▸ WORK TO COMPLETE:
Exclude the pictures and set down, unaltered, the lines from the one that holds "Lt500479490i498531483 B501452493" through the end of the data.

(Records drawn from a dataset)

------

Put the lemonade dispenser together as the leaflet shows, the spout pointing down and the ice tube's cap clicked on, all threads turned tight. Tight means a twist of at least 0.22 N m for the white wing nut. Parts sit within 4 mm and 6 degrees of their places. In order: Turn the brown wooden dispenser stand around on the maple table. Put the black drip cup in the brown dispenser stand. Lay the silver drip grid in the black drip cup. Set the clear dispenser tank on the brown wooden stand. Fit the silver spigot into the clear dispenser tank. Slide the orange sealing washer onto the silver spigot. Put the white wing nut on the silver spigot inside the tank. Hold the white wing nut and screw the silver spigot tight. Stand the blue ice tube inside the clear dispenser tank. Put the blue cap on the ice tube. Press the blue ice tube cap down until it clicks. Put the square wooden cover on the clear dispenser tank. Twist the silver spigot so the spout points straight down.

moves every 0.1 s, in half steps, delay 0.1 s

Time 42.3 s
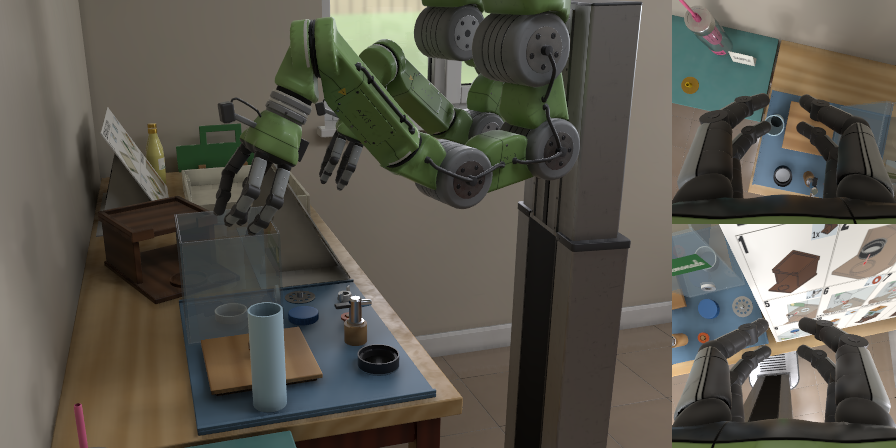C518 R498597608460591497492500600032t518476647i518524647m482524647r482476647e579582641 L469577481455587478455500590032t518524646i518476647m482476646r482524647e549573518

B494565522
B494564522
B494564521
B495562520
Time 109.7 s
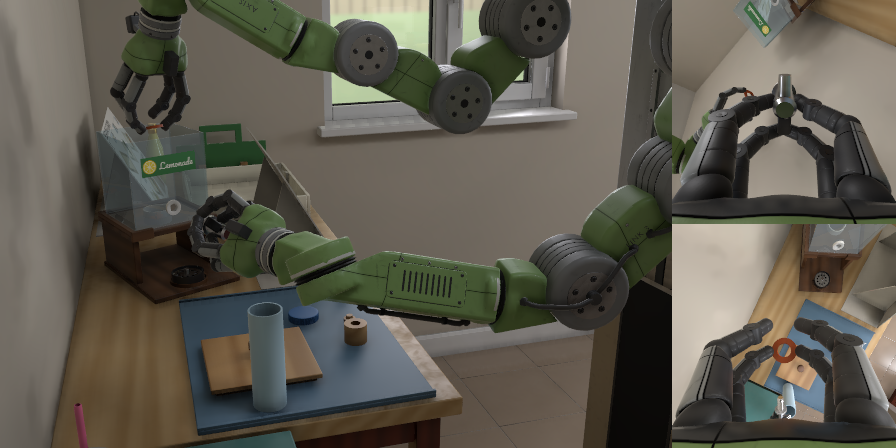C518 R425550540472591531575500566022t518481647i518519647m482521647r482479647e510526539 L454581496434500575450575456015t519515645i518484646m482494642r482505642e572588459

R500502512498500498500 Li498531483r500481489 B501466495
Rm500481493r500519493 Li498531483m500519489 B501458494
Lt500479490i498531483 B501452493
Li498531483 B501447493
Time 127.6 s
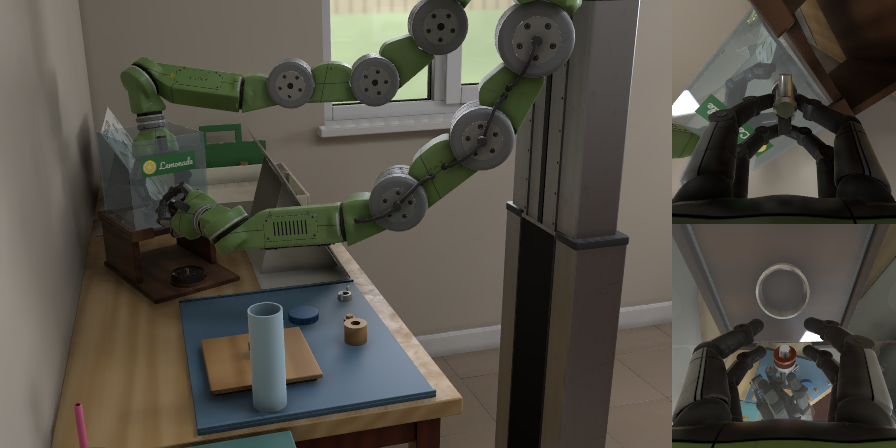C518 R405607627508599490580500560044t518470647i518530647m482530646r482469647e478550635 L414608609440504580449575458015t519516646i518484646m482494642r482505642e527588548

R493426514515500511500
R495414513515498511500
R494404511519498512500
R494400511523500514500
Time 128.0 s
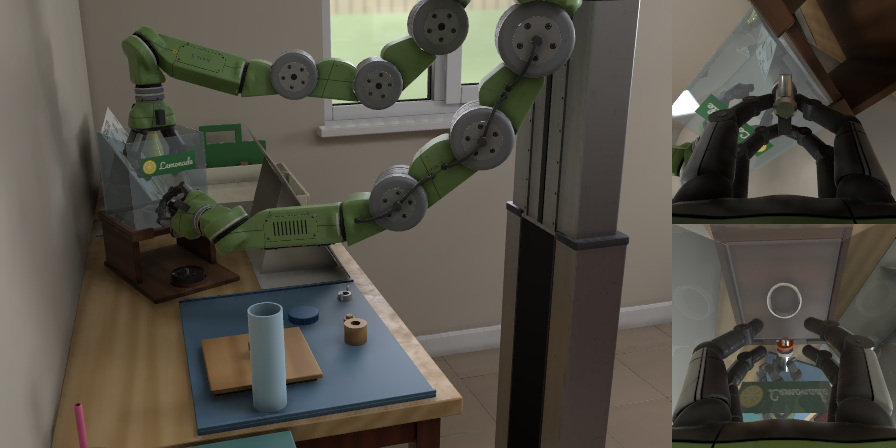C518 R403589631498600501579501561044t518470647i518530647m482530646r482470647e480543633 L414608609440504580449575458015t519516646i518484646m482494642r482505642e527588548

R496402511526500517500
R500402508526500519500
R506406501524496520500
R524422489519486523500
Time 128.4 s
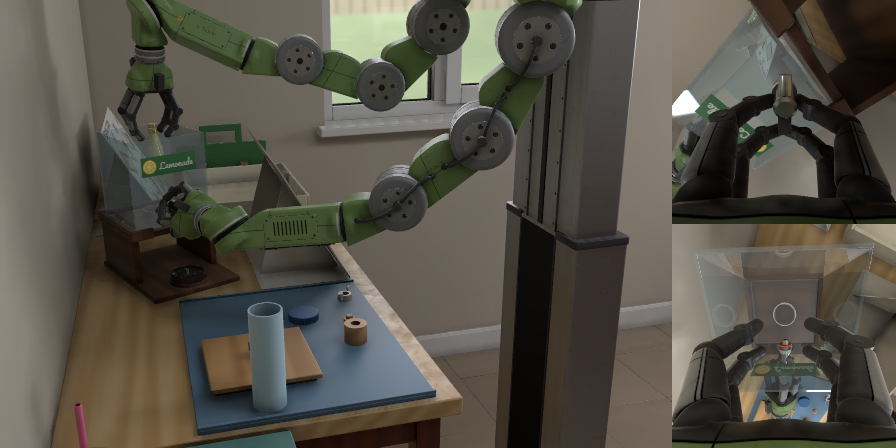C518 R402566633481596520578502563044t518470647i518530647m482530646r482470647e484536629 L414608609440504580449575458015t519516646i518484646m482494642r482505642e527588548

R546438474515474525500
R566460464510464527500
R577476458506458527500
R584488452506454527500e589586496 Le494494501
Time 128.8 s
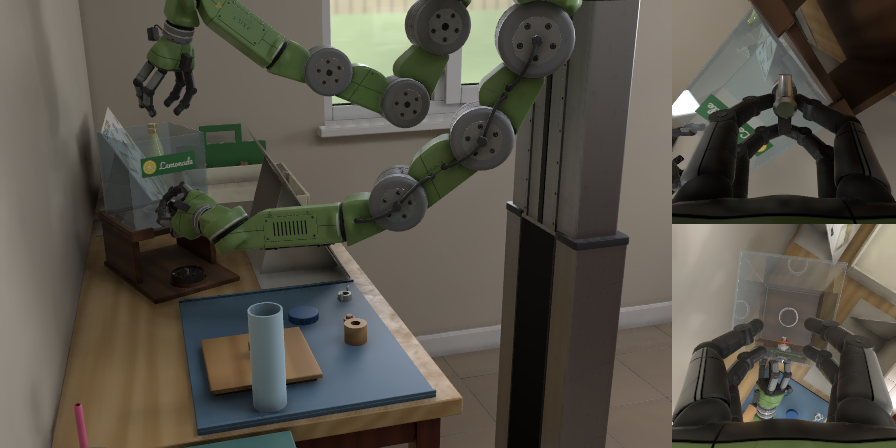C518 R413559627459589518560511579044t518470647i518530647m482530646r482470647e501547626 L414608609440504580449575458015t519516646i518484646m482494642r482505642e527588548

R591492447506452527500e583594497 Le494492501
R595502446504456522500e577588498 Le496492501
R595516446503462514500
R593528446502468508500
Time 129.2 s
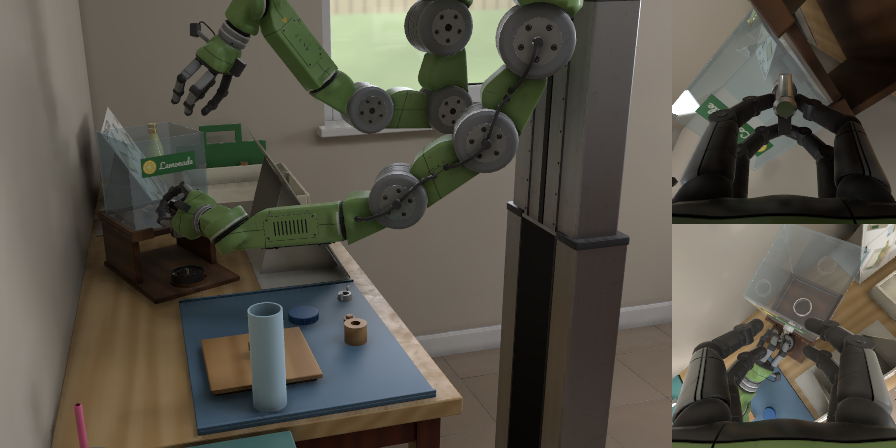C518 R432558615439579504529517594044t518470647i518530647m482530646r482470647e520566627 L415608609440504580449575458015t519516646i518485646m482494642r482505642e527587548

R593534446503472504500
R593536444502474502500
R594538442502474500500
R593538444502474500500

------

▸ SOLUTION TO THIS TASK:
Lt500479490i498531483 B501452493
Li498531483 B501447493
Time 127.6 s
C518 R405607627508599490580500560044t518470647i518530647m482530646r482469647e478550635 L414608609440504580449575458015t519516646i518484646m482494642r482505642e527588548

R493426514515500511500
R495414513515498511500
R494404511519498512500
R494400511523500514500
Time 128.0 s
C518 R403589631498600501579501561044t518470647i518530647m482530646r482470647e480543633 L414608609440504580449575458015t519516646i518484646m482494642r482505642e527588548

R496402511526500517500
R500402508526500519500
R506406501524496520500
R524422489519486523500
Time 128.4 s
C518 R402566633481596520578502563044t518470647i518530647m482530646r482470647e484536629 L414608609440504580449575458015t519516646i518484646m482494642r482505642e527588548

R546438474515474525500
R566460464510464527500
R577476458506458527500
R584488452506454527500e589586496 Le494494501
Time 128.8 s
C518 R413559627459589518560511579044t518470647i518530647m482530646r482470647e501547626 L414608609440504580449575458015t519516646i518484646m482494642r482505642e527588548

R591492447506452527500e583594497 Le494492501
R595502446504456522500e577588498 Le496492501
R595516446503462514500
R593528446502468508500
Time 129.2 s
C518 R432558615439579504529517594044t518470647i518530647m482530646r482470647e520566627 L415608609440504580449575458015t519516646i518485646m482494642r482505642e527587548

R593534446503472504500
R593536444502474502500
R594538442502474500500
R593538444502474500500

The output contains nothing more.